I rub my eyes with two fingers.
What did I do wrong to deserve this level of arrogance?
Why does he keep acting like this?
Me??: 2:00 PM. Compatibility Session. Bring focus and appropriate clothing. In that order.
Cohen-pain-in-my-ass:Mmh. You like me distracted and half-naked, admit it.
Me??: I only like you when you’re silent.
Cohen-pain-in-my-ass:Then you’re screwed.
I lean back in my chair and let out a silent scream into the void.
The problem is, I can’t entirely hate him.
I hate how he makes me feel.
That mix of irritation and adrenaline, of “I’ll kill him” and “I’ll kiss him.”
Dangerous.
I stand up, determined to make coffee.
I’ll need it to survive the afternoon.
When I open the window to get some air, a gust of wind ruffles my hair and scatters the program sheet I left on the table.
I watch it fly away, sighing.
“Great, universe. Go ahead and let me know who’s in charge.”
Then, with a bitter grin and a dash of self-mockery, I pick up the paper, fold it, and murmur:
“Alright, Cupid.
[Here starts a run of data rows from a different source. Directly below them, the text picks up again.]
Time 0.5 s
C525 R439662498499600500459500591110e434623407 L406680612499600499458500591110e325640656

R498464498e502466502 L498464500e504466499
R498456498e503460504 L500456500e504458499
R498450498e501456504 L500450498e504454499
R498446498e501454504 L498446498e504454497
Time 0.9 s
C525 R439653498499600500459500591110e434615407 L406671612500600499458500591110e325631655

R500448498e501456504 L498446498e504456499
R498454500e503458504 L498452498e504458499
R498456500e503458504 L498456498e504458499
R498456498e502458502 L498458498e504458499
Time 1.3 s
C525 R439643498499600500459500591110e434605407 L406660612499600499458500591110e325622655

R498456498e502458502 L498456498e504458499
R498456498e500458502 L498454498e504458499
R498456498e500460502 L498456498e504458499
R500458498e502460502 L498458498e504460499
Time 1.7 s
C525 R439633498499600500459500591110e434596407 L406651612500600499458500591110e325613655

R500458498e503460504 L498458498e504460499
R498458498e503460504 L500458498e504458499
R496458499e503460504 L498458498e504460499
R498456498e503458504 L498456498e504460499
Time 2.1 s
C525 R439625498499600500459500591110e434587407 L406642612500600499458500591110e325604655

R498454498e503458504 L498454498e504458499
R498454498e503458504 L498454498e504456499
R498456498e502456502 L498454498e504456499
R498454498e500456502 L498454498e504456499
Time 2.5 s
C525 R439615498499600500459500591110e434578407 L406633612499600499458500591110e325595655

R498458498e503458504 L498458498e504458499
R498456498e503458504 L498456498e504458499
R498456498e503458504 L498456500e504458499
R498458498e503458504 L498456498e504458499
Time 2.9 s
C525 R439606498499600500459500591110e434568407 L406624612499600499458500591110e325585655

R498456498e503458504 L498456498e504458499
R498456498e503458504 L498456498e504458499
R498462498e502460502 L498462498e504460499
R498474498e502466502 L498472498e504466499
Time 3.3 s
Get ready. Today the devil is coming.”
When Cohen walks into my office, the air shifts.
It's like someone lowered the temperature but raised the level of erotic oxygen.
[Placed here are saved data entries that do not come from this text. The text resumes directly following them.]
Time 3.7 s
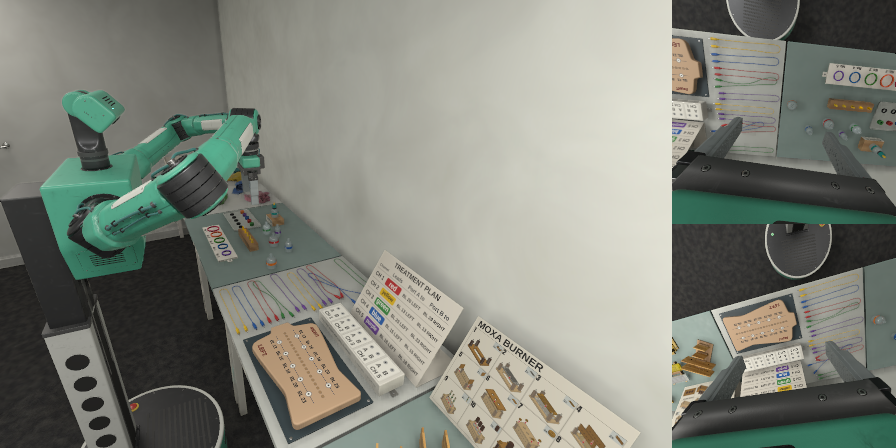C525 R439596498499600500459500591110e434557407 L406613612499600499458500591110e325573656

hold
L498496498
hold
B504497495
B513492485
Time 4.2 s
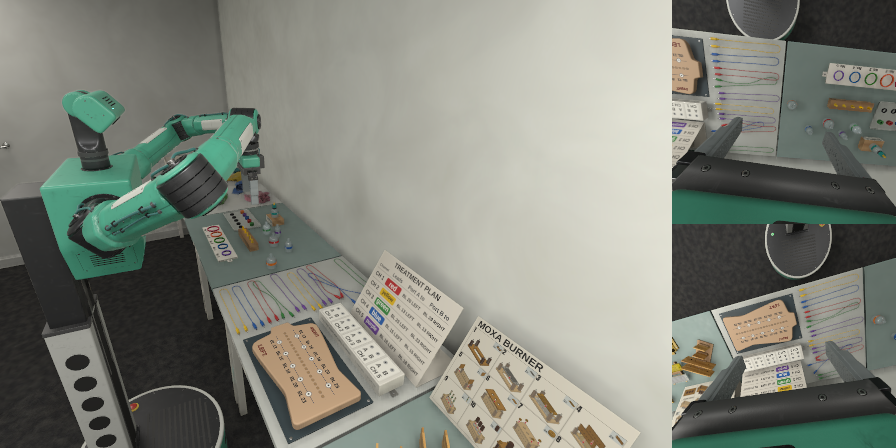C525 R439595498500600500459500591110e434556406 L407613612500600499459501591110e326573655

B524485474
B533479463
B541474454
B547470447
He's covered in a giant hoodie that he immediately takes off as soon as he crosses the threshold.
He's still trying to maintain anonymity in Elm Hollow, I chuckle, thinking about how much longer he’ll manage it.
The laughter, of course, dies in my head the moment he pulls off the hoodie and his white T-shirt lifts, showcasing his stomach and abs.
Those lines that go so low…
Damn.
When he finally escapes the hoodie and stands almost shirtless, with dangerously low black jeans, his gaze is lazy and damnably aware.
He gives me a half-arrogant smirk.
He caught me looking.
How was I supposed to breathe? I try to repeat the inhale-exhale from this morning subtly, but I fail miserably.